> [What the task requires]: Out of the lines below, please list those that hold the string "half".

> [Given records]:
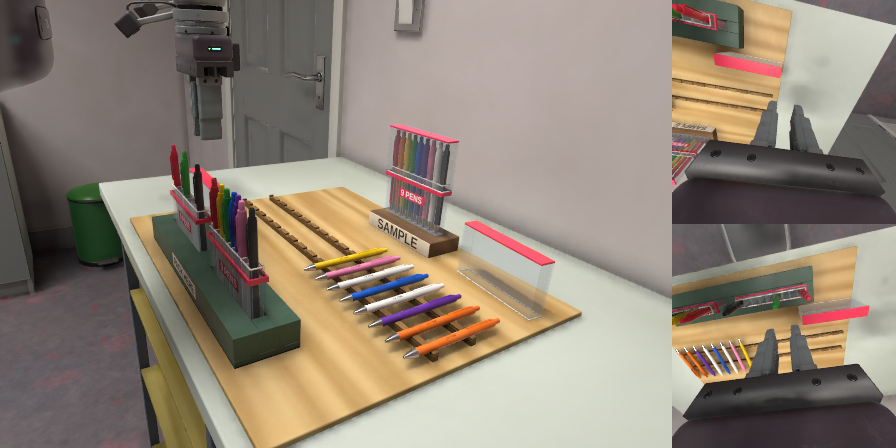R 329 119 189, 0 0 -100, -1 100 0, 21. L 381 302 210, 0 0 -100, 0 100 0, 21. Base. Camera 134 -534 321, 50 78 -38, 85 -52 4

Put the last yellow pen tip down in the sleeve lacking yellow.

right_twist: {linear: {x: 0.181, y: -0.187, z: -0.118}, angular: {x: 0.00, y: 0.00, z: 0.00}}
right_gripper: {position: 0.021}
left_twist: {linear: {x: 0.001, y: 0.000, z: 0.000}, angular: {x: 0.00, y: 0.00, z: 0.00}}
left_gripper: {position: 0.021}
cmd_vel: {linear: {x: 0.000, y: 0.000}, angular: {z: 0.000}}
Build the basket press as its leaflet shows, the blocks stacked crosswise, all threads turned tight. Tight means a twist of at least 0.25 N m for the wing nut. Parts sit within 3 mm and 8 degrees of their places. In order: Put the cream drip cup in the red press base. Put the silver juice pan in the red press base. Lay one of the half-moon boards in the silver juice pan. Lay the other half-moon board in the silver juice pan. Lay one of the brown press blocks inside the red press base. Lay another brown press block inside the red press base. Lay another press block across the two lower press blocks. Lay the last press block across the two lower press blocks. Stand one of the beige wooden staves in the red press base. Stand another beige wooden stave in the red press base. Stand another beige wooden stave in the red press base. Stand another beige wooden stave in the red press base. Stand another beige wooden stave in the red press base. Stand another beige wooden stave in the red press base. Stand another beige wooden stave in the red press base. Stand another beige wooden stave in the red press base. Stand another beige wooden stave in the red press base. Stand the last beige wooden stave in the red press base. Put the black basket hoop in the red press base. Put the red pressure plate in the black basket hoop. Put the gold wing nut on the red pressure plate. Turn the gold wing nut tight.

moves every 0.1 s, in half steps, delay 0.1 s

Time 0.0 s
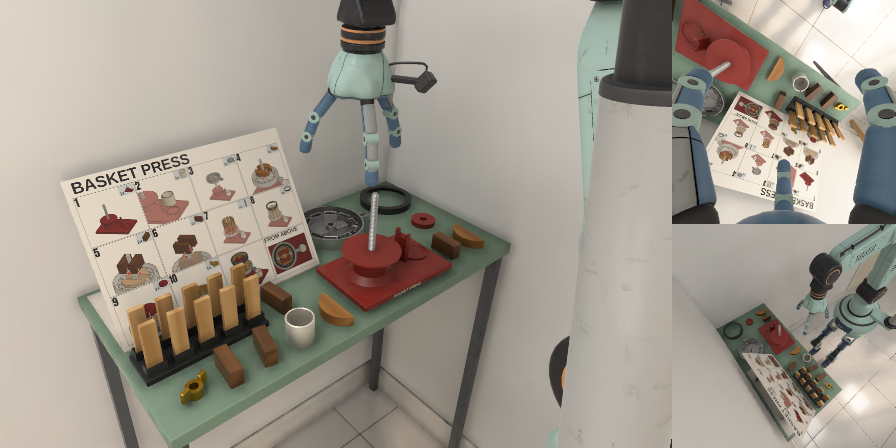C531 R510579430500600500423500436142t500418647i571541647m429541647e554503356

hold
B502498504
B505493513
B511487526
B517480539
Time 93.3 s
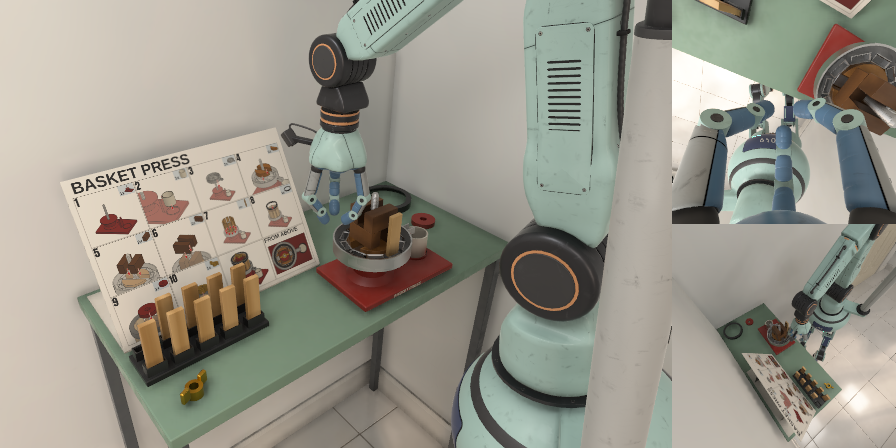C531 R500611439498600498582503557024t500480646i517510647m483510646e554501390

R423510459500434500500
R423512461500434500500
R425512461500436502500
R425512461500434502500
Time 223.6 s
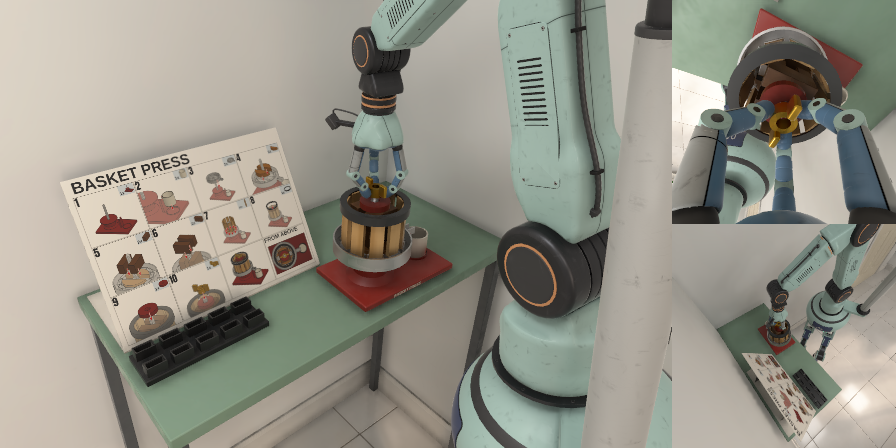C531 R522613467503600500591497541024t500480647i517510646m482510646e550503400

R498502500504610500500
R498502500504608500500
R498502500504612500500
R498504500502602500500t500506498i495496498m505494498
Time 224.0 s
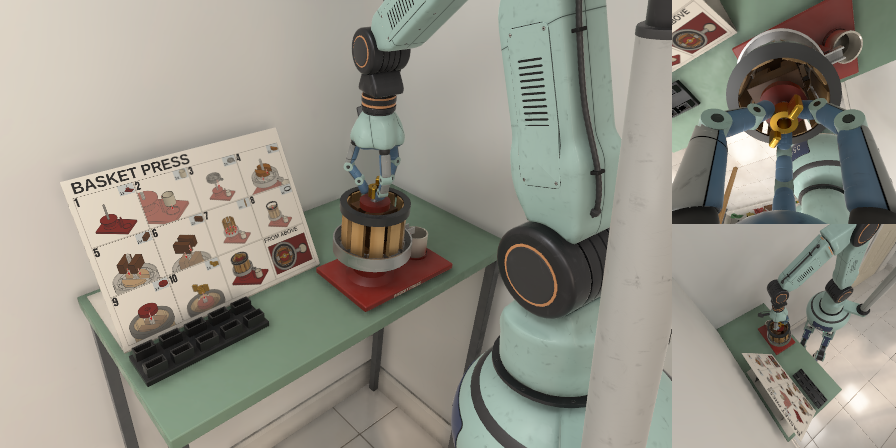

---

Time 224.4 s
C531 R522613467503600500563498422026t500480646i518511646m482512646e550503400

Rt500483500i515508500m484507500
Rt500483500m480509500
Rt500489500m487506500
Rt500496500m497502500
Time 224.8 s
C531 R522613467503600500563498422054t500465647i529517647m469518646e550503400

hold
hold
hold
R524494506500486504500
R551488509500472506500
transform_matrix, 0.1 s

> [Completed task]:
Build the basket press as its leaflet shows, the blocks stacked crosswise, all threads turned tight. Tight means a twist of at least 0.25 N m for the wing nut. Parts sit within 3 mm and 8 degrees of their places. In order: Put the cream drip cup in the red press base. Put the silver juice pan in the red press base. Lay one of the half-moon boards in the silver juice pan. Lay the other half-moon board in the silver juice pan. Lay one of the brown press blocks inside the red press base. Lay another brown press block inside the red press base. Lay another press block across the two lower press blocks. Lay the last press block across the two lower press blocks. Stand one of the beige wooden staves in the red press base. Stand another beige wooden stave in the red press base. Stand another beige wooden stave in the red press base. Stand another beige wooden stave in the red press base. Stand another beige wooden stave in the red press base. Stand another beige wooden stave in the red press base. Stand another beige wooden stave in the red press base. Stand another beige wooden stave in the red press base. Stand another beige wooden stave in the red press base. Stand the last beige wooden stave in the red press base. Put the black basket hoop in the red press base. Put the red pressure plate in the black basket hoop. Put the gold wing nut on the red pressure plate. Turn the gold wing nut tight.
moves every 0.1 s, in half steps, delay 0.1 s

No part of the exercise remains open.